Critics had cautioned that soaring stock prices could be at risk of decline, suggesting the market needed all elements to align perfectly to justify its impressive gains. In addition to diminished expectations for significant rate reductions next year, Wall Street received a stark reality check on Thursday when the House of Representatives overwhelmingly rejected President-elect Donald Trump’s proposal aimed at avoiding a government shutdown, highlighting potential governance issues even with Republicans controlling both chambers of Congress and the presidency.

Since Trump’s election, the U.S. stock market has ceded some of its gains, which were initially fueled by optimism about economic growth and regulatory easing that could enhance corporate profitability. Concerns have grown regarding Trump’s inclination toward tariffs and other policies that could foster higher inflation, escalate government debt, and complicate global trade.

Carl B. Weinberg from High Frequency Economics warned in a client note that the upcoming year poses substantial challenges for the global economy, citing U.S. political uncertainty and potential global trade conflicts. “We do not look forward to these changes,” he added.

On the downside, U.S. Steel’s stock plummeted by 5% after the company forecasted fourth-quarter earnings below prior estimates, with CEO David Burritt indicating that steel prices remain low.

In another notable decline, shares of Danish pharmaceutical company Novo Nordisk dropped by 17.8% following an update on a weight-loss treatment that analysts deemed underwhelming.

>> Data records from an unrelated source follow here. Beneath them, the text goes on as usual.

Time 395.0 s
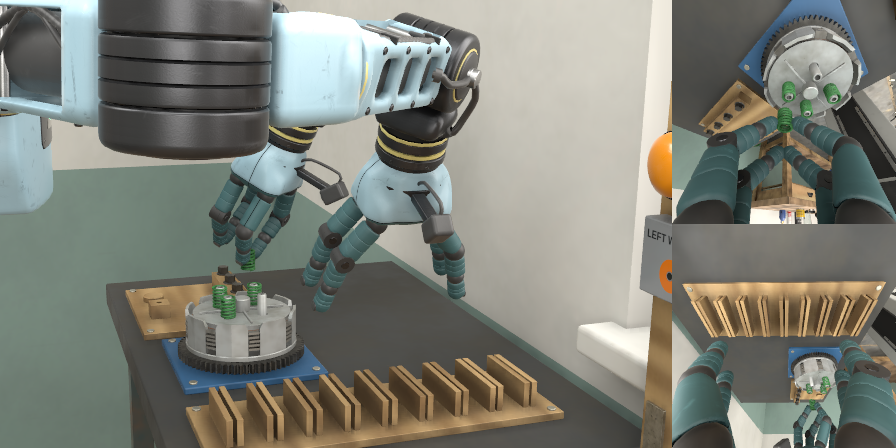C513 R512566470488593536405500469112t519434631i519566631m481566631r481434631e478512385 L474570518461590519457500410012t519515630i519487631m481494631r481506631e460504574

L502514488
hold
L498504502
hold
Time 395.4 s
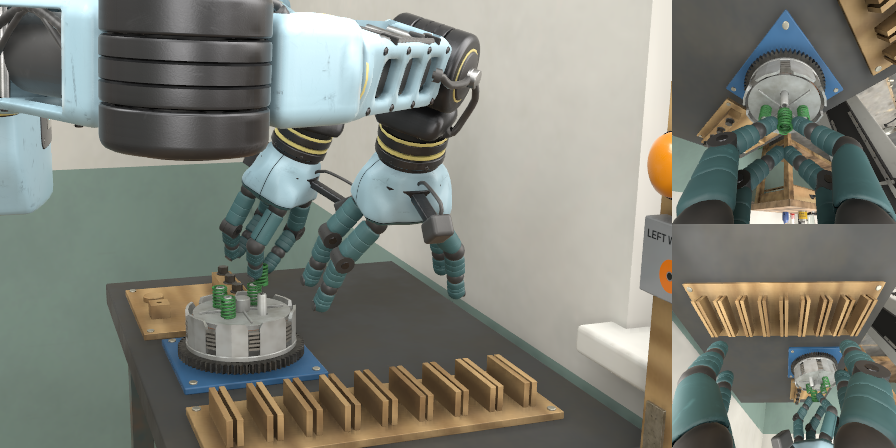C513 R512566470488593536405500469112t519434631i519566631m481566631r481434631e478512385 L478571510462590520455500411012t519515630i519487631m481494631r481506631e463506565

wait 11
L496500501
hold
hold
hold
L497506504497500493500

Nike’s stock also faced a slight dip of 0.2% despite outperforming profit expectations for the latest quarter; however, analysts believe that the company’s new CEO, Elliott Hill, may implement strategies that could negatively affect short-term results to drive better growth in the long term. This may involve price cuts to clear out older inventory for newer innovations.

Despite these setbacks, the majority of stocks fared well, with around 90% of the S&P 500 experiencing gains. Cruise line stocks soared after Carnival Corporation exceeded profit expectations, with CEO Josh Weinstein stating that demand remains strong and is expected to continue growing into 2025, aided by rising prices. Carnival shares rose by 6.4%, and Norwegian Cruise Line saw a 5.9% increase.

Eli Lilly also gained 1.3% after Novo Nordisk’s announcement, which could potentially benefit Eli Lilly’s obesity treatment, Zepbound.

Summarily, the S&P 500 climbed by 63.77 points, reaching 5,930.85. The Dow Jones Industrial Average rose by 498.02 points to 42,840.26, while the Nasdaq composite increased by 199.83 points to 19,572.60.

In the bond market, Treasury yields declined, with the yield on the 10-year Treasury note falling to 4.52% from 4.57% the previous day.

Elsewhere in the world, stock indexes in Asia and Europe saw modest declines.